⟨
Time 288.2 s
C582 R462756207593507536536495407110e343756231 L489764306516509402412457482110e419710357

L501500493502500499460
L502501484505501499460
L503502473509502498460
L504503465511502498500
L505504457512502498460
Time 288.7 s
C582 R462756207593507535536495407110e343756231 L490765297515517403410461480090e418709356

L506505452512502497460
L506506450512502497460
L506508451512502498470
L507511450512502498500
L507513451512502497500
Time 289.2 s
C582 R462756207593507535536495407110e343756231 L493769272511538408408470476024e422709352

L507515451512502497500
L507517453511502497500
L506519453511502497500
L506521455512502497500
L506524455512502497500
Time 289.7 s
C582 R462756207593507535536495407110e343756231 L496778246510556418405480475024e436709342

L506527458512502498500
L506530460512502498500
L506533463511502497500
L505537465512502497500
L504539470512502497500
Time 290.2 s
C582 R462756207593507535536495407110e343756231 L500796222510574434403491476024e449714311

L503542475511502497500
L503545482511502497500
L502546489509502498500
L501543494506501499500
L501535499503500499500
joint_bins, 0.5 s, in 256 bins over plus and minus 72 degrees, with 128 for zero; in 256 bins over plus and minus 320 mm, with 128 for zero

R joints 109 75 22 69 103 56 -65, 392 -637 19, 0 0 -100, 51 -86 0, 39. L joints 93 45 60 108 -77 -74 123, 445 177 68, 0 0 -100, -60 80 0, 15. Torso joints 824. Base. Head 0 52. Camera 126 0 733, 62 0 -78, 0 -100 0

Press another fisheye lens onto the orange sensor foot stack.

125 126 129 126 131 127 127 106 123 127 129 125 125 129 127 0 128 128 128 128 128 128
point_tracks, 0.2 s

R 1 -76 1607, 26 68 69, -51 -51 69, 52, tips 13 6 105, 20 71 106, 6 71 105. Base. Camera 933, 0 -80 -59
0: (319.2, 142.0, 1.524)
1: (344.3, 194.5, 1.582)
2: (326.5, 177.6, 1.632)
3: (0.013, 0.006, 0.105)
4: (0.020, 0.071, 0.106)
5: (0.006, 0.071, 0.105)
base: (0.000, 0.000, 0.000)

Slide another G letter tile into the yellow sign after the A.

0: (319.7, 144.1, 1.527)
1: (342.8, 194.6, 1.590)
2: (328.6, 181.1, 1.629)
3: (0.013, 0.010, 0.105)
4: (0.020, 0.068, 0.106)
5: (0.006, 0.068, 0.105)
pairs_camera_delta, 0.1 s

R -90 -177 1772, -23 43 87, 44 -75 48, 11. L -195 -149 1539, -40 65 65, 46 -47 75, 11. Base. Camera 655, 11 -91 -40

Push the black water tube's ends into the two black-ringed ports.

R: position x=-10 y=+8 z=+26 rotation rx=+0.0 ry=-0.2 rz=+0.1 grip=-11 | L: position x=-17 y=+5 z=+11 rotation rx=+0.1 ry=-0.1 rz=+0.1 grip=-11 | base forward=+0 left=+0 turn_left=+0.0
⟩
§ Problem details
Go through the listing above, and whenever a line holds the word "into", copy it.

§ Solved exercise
Slide another G letter tile into the yellow sign after the A.
Push the black water tube's ends into the two black-ringed ports.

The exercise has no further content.